Healthcare institution vulnerabilities
Large organizations generally have more social engineering vulnerabilities than smaller ones. Smaller organizations have a close-knit staff, and impersonating anyone working in that environment is challenging. On the other hand, large organizations might have people who have never met each other in person.
Healthcare institutions like hospital chains are more prone to social engineering attacks. It is easier to write an impersonated email to people that do not know each other personally. Also, the number of people in contact with large organizations makes it hard to keep track of communication.

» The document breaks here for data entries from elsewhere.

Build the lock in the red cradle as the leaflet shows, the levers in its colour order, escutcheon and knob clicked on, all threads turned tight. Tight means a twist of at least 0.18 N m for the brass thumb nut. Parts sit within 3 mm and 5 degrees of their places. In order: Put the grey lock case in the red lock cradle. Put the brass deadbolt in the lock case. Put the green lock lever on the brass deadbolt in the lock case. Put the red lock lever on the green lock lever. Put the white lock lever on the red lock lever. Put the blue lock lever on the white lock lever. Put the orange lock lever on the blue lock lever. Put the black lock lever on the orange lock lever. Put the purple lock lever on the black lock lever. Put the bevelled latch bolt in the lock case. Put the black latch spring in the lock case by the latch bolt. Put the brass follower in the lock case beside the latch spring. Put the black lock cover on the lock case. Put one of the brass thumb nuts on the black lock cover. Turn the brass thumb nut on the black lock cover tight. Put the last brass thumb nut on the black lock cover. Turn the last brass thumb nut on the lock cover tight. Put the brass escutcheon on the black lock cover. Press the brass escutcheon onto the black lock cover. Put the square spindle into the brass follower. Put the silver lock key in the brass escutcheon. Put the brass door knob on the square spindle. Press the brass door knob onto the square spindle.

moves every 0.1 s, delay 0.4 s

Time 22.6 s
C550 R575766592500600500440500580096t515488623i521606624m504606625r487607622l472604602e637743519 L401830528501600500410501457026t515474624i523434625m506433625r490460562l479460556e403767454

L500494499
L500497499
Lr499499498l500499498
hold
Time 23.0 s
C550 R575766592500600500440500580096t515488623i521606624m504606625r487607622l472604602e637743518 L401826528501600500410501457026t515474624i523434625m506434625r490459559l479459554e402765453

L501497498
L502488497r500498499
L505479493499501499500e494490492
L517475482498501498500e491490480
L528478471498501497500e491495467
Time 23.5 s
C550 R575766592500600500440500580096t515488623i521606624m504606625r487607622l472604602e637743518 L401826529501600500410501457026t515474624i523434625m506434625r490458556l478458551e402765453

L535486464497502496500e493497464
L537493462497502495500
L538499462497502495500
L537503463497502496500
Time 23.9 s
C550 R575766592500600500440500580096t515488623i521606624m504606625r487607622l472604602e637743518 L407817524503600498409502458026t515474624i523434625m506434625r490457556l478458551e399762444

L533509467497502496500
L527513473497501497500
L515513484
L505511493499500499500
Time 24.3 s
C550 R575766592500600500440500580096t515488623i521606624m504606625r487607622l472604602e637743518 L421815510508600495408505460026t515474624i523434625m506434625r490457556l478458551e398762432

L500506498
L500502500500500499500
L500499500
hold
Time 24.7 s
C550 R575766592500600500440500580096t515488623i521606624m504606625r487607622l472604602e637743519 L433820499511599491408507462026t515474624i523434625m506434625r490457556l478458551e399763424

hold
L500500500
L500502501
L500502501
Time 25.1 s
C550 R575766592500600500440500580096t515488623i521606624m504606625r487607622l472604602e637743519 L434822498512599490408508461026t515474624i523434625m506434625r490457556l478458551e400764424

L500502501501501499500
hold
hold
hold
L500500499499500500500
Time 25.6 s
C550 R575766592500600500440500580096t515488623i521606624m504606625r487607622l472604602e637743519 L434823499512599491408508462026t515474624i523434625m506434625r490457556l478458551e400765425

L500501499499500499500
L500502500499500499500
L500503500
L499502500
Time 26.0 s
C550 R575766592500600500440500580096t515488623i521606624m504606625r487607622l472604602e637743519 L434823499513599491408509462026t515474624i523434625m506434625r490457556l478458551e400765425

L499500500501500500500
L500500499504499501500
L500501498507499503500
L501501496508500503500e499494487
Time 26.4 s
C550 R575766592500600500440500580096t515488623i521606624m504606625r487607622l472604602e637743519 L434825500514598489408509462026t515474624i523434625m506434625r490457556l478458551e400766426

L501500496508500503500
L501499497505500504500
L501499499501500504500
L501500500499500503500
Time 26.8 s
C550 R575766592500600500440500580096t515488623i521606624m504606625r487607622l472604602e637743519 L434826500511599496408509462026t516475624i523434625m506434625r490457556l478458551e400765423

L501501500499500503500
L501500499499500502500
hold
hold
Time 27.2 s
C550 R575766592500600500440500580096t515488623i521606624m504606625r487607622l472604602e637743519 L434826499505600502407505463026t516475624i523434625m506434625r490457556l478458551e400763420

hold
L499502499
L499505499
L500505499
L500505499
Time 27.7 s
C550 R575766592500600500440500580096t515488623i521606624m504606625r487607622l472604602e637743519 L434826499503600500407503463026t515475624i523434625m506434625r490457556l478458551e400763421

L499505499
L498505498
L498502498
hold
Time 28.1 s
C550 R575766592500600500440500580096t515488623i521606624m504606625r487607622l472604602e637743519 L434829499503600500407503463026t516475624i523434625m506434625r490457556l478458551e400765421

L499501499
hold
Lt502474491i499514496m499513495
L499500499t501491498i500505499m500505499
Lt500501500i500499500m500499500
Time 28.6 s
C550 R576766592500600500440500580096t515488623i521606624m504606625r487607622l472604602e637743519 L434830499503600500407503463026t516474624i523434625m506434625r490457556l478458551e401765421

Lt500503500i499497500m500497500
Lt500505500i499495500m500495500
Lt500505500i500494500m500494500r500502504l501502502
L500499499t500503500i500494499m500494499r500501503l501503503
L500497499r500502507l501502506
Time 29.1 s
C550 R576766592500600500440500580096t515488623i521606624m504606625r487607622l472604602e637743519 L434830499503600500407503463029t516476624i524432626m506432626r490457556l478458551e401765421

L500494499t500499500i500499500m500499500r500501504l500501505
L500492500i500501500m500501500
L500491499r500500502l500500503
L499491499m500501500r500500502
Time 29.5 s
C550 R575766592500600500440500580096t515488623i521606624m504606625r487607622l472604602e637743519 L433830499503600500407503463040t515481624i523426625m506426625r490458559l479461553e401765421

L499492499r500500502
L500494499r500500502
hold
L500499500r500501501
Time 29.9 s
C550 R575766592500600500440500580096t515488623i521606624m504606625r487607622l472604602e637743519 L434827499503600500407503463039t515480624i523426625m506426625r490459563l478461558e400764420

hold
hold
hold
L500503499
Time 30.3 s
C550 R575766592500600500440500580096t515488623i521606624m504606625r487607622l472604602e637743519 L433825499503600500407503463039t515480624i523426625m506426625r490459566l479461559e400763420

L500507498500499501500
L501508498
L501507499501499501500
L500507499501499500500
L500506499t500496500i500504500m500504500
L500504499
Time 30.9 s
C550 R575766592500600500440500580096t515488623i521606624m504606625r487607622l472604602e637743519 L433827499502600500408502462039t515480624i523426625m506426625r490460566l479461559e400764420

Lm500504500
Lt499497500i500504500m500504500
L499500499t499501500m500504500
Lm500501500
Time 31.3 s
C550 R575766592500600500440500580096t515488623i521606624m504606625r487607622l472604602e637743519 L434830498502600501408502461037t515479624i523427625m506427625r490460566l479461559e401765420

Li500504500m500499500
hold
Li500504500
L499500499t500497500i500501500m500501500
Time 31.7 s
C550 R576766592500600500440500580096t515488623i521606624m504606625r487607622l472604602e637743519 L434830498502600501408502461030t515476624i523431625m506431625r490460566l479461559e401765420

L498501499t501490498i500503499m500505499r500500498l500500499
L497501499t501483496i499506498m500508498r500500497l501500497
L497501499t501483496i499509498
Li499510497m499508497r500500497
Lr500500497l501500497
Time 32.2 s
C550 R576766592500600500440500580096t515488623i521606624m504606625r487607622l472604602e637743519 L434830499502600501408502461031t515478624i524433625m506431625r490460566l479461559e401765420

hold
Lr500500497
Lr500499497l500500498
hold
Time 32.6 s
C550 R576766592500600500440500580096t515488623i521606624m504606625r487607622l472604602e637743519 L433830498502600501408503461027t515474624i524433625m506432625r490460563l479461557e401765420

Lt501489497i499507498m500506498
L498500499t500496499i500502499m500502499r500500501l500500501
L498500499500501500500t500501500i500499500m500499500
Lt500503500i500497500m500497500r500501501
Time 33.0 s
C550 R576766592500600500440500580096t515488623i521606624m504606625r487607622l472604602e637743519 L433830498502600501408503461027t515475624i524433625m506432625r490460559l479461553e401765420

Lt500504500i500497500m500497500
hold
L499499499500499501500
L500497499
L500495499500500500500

There are hundreds if not thousands of emails being sent to and from a healthcare institution each day. Those emails are from patients, doctors, suppliers, and third-party service providers. It is much easier for healthcare staff to blindly follow instructions, especially if the email seems to come from someone in a position of power.
Preventing BEC attacks
Training employees on verifying emails by checking the domain name and links before clicking on them goes a long way to prevent BEC attacks. However, the sad truth is that you can’t solely rely on employees in this matter. Responsible healthcare institution executives should touch base with CTOs to ascertain the measures employed to prevent BEC attacks.
There are highly advanced technologies that use Machine Learning algorithms to weed out BEC attacks. The tools scan every information on each email coming through to organizational servers.
Reliable tools scan the domain and IP address where that email is originating from while scanning any embedded URLs. Additionally, all file attachments are scanned for any malware making these BEC prevention tools comprehensive by preventing other types of attacks.